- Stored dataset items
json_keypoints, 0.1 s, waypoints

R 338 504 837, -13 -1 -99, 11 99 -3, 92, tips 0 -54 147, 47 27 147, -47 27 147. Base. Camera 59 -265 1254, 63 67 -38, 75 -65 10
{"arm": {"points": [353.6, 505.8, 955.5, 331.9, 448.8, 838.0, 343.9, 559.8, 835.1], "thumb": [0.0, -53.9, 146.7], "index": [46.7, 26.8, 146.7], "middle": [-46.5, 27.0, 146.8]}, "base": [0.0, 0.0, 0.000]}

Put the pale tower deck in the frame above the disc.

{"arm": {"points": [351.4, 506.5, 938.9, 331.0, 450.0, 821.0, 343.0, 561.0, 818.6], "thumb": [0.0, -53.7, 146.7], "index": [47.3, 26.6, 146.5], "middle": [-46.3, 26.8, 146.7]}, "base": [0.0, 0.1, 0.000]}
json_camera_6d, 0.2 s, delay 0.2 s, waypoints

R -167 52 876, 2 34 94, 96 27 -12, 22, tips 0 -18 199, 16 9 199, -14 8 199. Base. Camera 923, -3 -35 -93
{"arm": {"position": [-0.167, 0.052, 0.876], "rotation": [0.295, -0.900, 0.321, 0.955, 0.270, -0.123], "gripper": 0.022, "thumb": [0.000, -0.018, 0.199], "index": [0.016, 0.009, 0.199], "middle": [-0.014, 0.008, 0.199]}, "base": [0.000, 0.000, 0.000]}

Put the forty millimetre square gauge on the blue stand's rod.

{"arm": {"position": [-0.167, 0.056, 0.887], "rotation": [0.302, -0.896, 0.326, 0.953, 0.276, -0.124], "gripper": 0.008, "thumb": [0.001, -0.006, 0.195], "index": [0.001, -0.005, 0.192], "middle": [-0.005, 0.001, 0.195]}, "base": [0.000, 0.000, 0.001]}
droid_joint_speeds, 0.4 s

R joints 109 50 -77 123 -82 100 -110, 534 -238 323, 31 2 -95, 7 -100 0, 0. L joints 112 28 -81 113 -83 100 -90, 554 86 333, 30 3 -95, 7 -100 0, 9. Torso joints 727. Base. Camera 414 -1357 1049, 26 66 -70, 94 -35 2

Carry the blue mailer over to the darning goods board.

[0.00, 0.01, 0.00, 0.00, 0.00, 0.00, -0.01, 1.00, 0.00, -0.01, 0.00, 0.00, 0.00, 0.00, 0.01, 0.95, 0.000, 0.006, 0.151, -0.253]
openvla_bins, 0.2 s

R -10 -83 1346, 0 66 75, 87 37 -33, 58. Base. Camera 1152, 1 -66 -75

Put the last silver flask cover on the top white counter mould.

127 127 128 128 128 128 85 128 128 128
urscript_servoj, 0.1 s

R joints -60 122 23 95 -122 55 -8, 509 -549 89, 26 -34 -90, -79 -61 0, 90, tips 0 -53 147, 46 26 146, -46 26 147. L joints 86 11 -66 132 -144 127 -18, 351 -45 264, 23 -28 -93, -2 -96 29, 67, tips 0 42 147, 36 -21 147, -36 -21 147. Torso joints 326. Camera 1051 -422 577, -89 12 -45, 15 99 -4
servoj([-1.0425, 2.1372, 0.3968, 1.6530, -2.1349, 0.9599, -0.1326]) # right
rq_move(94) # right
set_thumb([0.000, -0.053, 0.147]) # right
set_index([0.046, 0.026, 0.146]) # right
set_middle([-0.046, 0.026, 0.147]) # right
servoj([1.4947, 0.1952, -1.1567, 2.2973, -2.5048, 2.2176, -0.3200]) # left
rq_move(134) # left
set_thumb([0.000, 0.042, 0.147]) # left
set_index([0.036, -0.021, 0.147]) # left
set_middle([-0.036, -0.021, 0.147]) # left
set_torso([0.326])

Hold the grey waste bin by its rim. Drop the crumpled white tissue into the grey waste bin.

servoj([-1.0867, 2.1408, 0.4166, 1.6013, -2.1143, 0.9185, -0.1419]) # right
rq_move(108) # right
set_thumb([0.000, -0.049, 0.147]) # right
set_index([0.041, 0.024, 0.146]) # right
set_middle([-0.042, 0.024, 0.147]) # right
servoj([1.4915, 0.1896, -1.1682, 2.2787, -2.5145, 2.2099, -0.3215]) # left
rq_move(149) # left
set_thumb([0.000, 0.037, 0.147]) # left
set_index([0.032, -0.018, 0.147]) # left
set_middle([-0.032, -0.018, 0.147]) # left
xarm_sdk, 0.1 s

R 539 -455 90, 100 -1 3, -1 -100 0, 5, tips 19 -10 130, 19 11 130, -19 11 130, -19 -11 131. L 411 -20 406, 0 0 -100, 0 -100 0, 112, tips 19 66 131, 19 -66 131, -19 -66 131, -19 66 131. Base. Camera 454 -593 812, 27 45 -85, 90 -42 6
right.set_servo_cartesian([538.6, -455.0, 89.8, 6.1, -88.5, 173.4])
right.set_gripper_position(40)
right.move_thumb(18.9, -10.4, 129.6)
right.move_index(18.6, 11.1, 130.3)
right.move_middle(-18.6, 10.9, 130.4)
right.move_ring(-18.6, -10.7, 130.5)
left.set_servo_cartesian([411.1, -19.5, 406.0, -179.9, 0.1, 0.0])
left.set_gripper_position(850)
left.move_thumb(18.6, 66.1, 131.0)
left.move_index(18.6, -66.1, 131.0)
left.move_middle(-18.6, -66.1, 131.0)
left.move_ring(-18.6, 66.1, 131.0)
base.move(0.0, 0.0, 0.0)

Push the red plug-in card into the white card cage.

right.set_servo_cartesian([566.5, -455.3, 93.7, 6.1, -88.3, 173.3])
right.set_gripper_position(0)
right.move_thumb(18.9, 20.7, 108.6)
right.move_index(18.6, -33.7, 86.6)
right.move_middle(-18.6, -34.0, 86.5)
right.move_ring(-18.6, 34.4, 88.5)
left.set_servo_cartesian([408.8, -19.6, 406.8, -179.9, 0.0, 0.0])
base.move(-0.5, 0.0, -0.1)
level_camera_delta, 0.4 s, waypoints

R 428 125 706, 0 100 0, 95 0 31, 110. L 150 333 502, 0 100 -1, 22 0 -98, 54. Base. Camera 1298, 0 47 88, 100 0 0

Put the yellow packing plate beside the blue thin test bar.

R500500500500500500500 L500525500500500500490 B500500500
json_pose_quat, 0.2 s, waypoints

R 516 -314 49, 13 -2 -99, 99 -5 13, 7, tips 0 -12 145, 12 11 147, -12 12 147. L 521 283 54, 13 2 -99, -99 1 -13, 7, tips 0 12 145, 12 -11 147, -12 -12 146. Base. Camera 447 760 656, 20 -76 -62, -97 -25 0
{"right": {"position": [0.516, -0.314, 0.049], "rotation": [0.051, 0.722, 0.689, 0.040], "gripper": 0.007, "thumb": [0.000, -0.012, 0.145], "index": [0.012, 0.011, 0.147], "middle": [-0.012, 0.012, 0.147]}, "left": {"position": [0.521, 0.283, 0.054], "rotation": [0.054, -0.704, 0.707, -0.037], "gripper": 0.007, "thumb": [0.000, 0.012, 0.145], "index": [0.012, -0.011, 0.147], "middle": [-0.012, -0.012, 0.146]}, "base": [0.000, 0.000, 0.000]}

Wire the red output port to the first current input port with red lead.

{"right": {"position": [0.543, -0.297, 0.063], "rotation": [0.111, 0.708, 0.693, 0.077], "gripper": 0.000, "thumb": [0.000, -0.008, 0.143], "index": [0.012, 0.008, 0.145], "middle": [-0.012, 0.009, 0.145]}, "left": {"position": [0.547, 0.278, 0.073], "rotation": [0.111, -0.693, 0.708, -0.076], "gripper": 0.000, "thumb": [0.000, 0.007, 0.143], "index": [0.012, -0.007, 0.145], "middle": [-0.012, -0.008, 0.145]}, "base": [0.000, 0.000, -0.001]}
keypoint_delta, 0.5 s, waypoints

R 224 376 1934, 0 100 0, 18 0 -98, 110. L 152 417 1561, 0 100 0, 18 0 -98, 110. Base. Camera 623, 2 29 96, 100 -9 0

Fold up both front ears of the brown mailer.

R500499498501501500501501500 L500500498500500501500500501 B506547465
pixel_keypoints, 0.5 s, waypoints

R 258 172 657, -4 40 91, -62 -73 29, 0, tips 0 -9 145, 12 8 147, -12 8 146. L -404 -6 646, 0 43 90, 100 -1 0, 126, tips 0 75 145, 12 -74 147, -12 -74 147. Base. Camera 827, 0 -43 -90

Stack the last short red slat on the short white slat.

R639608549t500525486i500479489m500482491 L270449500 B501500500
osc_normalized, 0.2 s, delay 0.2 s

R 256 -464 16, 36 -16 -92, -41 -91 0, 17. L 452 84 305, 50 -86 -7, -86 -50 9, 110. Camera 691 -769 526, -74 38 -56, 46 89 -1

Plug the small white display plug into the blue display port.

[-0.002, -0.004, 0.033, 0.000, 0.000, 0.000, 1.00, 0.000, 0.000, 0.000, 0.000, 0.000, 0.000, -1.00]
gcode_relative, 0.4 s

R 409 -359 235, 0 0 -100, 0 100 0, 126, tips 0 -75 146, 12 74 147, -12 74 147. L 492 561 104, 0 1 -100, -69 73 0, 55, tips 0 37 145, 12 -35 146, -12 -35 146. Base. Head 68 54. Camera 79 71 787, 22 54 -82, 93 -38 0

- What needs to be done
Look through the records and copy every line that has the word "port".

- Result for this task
Wire the red output port to the first current input port with red lead.
Plug the small white display plug into the blue display port.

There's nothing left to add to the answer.